Quel point commun y-a-t’il entre une théorie de construction de l’univers, une cocotte en papier et la paume de votre main ? La réponse : le pliage

Le pliage dans sa pratique la plus connue, l’origami, existe depuis plusieurs centaines d’années.
Pourtant, malgré son développement et sa popularité récente (comme son entrée dans les musées), l’image du pliage auprès du grand public est associée à une activité enfantine et tout au plus un passe-temps.

Ce préjugé est bien loin de la réalité. En effet, le pliage est aujourd’hui considéré comme un système de structuration efficace de la matière, développé par la nature sur des millions d’années.
Véritable succès évolutif, les formes pliées sont devenues omniprésentes se retrouvant à toutes les échelles du vivant et de l’inerte. Quoi de plus normal donc que l’homme se soit intéressé de près à ce système, et ce à tous les niveaux.

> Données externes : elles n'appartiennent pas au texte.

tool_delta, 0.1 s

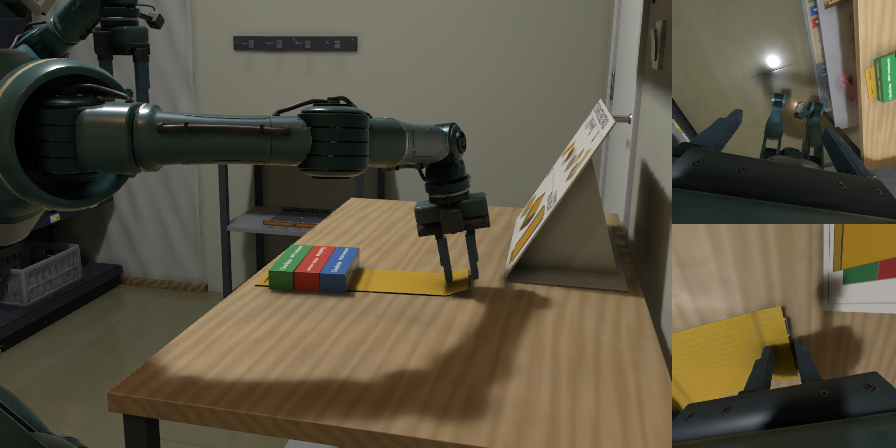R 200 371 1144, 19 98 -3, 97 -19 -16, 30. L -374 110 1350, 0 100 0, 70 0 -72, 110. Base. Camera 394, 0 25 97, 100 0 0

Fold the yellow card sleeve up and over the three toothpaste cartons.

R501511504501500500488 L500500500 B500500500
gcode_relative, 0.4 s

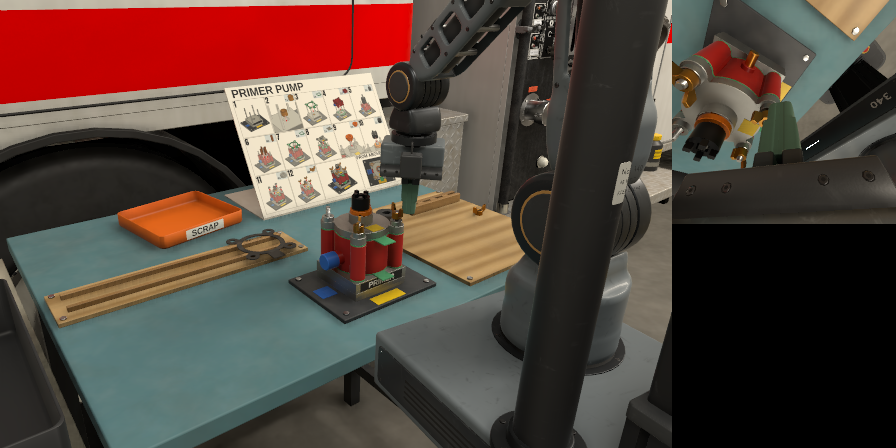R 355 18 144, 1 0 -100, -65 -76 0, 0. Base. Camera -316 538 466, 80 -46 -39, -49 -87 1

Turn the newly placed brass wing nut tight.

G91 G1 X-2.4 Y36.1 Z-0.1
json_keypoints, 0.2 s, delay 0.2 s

Quelques exemples permettent d’illustrer ces propos :

Les séries de conférence à succès d’Origami Science Mathematic and Education (OSME) rassemblant plusieurs centaines de participants scientifiques et artistiques,
Les recherches spatiales depuis les années 1970 à partir de prototypes fonctionnels tels que les panneaux photovoltaïques dans l’espace de Sergio Pellegrino (Caltech university),
Les recherches sur les structures auto-assemblage de quelques microns de haut de Mark Miskin (Cornell university).
Les designers ont aussi investi le pliage et notamment l’assemblage de structures complexes. Le Lustre Songe pour Salamandr est un très bon exemple.
Yoshinobu Miyamoto (Aichi institute of technology) explore les possibilités architecturales tendant vers des structures stables à montage rapide voire à l’auto-assemblage de celles-ci. Des réalisations à découvrir sur le profil Flickr du professeur.

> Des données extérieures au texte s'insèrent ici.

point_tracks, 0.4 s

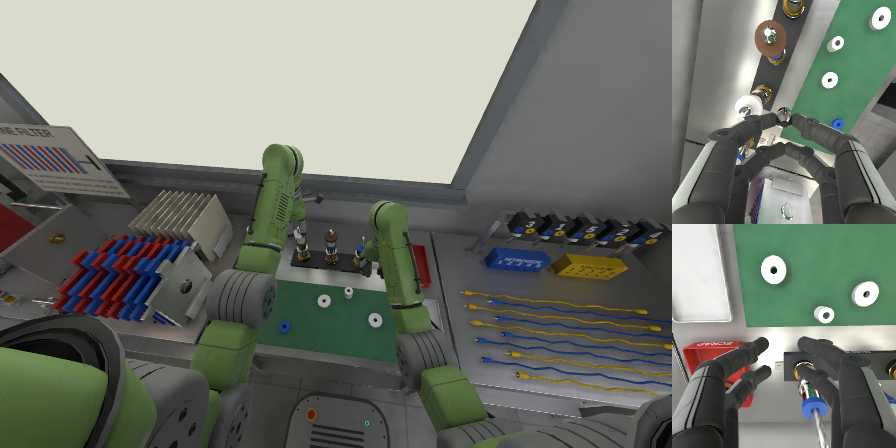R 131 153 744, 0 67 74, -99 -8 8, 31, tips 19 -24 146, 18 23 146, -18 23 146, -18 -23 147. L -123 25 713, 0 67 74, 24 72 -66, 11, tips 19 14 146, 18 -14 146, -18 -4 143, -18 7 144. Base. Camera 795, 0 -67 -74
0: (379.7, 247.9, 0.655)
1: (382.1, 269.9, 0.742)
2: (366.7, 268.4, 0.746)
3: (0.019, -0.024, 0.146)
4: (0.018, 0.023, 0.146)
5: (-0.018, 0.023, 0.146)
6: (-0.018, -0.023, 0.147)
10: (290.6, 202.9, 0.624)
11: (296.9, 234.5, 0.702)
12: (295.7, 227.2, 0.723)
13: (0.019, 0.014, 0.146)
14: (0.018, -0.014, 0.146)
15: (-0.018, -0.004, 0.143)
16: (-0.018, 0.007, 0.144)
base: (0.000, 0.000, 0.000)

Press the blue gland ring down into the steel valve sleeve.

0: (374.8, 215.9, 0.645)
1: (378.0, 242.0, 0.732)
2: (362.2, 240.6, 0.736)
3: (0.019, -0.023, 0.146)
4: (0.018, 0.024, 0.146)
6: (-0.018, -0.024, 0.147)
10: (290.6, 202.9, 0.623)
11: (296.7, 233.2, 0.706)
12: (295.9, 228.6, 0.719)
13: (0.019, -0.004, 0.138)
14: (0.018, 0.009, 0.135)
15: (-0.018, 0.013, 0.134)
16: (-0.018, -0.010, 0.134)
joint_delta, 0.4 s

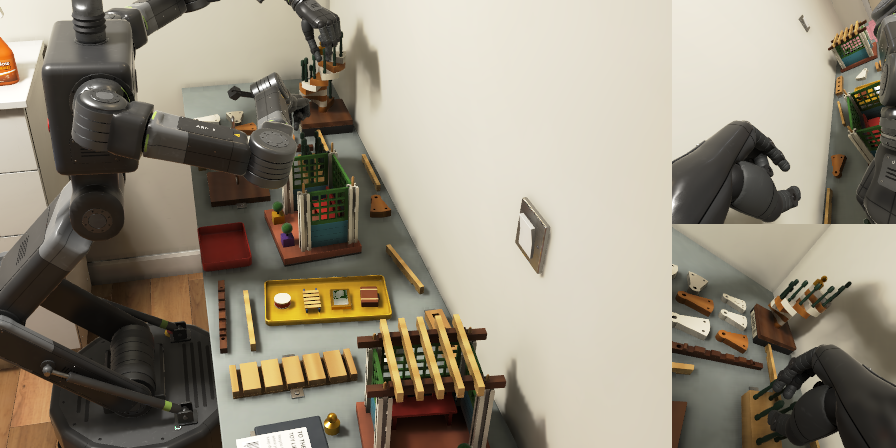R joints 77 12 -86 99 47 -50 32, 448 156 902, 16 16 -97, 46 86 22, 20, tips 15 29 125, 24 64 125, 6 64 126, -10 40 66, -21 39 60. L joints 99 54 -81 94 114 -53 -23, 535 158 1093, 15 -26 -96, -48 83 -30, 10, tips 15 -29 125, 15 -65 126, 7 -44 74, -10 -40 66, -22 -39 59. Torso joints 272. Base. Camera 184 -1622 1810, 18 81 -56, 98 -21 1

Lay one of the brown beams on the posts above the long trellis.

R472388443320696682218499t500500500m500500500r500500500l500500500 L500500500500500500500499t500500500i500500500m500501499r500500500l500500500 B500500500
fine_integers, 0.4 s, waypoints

Crédit : Yoshinobu Miyamoto

Ces quelques exemples montrent qu’il ne faut pas réduire le pliage à de simples formes géométriques colorées mais que ces recherches laissent imaginer des utilisations futures aux potentiels vertigineux.
Enfin, il faut noter que ces technologies seront au service de l’humain. Le pliage, en ce sens, est une des pratiques humaines les plus éminemment transmissibles et accessibles. Un bon exemple est le travail éducationnel que poursuit par Miri Golan, plieuse israélienne, et son logiciel Origametria. Destiné principalement à l’enseignement des mathématiques, ce programme basé sur le pliage réconcilie les enfants avec la géométrie et développe leur analyse des volumes dans l’espace.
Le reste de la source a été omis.